Leapfrog is a dangerous game
Hide and Seek. Freeze Tag. Red Rover. Duck, Duck, Goose. We all have our favorite children’s games. Most of the time we play, we end up laughing, smiling, and feeling good. However, sometimes in the Third World, we play games with children that aren’t so harmless, like Leapfrog. Not the Leapfrog where one puts their hands on the back of the person in front of them and does their best Calaveras County impersonation. That’s fun! The dangerous game of leapfrog begins when Americans, often wanting to help, build a First World children’s facility in a Third World community. This leapfrog, which propels the children inside the wall to a standard of living far above their peers, creates many, negative and unintended consequences.
Parents, living in such tough conditions, will do most anything (including abandoning their children) to get them into the good life inside the wall. While this splitting of the family seems foreign to us, it’s not all that different than some choices people make here in America to get their children into the best schools and programs. Once inside the wall, children have very little incentive to reintegrate back into their community as young adults to help make it better. A type of reverse discrimination can develop, where kids living in the children’s home actually begin to look down on children living in the community. Finally, when a first world children’s facility is developed, the chance of the third world, local church ever really being able to own and operate it is but a pipe dream. It’s easier to make payments on a Ford Escort than an Escalade. The fate of a Cadillac facility is to exist in perpetuity on First World aid, zapping incentive and fostering entitlement.

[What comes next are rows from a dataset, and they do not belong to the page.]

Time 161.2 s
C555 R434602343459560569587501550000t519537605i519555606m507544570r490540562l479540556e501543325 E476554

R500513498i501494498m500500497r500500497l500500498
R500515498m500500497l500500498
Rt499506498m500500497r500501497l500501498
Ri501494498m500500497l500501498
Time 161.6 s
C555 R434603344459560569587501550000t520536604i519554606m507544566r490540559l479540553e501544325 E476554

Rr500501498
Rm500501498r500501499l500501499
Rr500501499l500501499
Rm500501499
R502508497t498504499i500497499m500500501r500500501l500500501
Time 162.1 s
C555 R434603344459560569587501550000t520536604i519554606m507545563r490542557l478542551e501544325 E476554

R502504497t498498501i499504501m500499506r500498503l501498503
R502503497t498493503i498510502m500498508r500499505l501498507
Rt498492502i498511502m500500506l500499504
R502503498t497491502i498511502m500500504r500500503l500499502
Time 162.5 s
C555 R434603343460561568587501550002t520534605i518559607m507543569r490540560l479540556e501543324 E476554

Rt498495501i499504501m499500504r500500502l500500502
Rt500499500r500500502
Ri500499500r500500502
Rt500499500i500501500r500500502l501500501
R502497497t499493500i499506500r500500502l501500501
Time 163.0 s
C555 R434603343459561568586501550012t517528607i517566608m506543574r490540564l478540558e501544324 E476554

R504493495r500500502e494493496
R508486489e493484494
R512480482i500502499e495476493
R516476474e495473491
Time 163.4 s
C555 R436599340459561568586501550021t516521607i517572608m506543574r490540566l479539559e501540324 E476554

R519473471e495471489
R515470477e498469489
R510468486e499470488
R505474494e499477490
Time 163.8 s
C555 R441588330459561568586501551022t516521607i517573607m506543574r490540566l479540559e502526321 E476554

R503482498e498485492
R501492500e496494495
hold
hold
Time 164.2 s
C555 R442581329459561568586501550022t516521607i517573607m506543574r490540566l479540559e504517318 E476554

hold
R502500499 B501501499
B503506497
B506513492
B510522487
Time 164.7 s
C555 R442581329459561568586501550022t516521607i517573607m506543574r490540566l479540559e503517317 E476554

Such was the conversation I had recently with a Godly lady I had the privilege of serving with in Haiti. She shared with me that she was really bothered by living conditions on the villages we visited, right down to the rudimentary tools used to give the children hair cuts. She understood the children weren’t burdened with our first-world expectations. She also realized this is a slippery slope. First electric hair clippers, then maybe air conditioning, indoor plumbing, tile floors, English classes, and violin lessons. All seem good…until we realize, we’re now playing Leapfrog — the dangerous kind.

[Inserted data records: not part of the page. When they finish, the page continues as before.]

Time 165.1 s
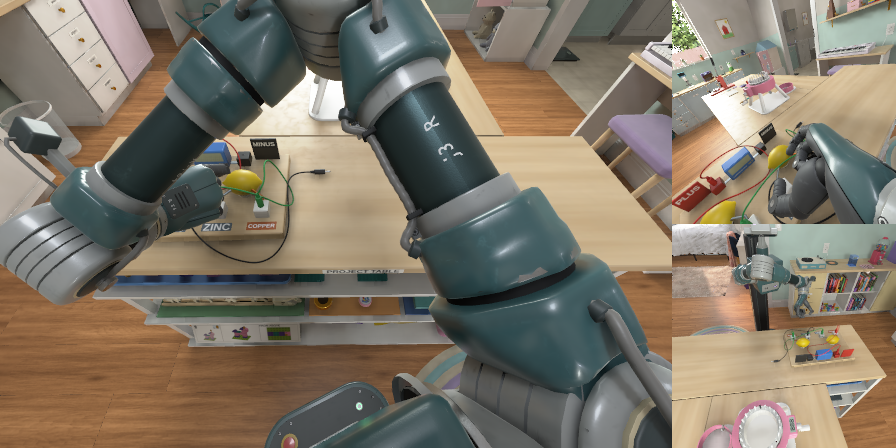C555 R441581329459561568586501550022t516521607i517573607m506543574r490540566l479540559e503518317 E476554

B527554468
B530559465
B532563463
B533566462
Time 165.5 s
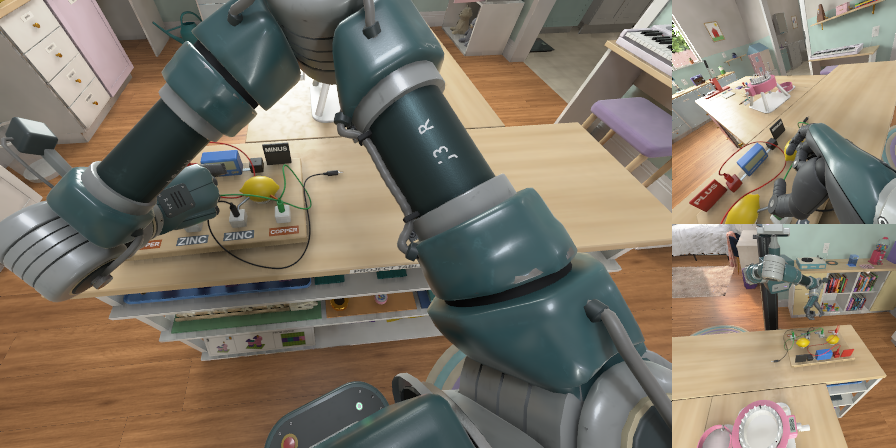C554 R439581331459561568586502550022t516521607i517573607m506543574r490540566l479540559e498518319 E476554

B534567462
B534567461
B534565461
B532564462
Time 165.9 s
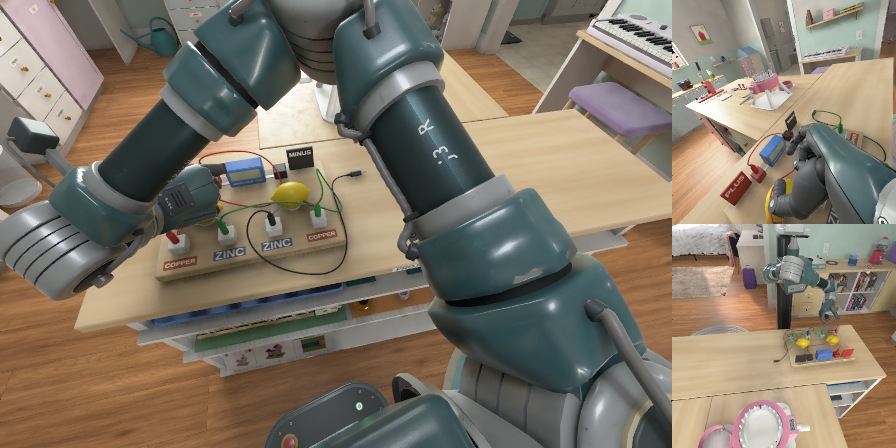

Coming alongside the local church; letting them lead; expanding their capacity to care for orphaned and abandoned children; providing shelter, education, and care at culturally-relevant standards; creating jobs, sharing the Gospel, and trusting God for the results….that’s His Call for GO Project. It’s actually much harder than playing Leapfrog and change appears to come more slowly, but we believe it is a lasting change – the eternal kind.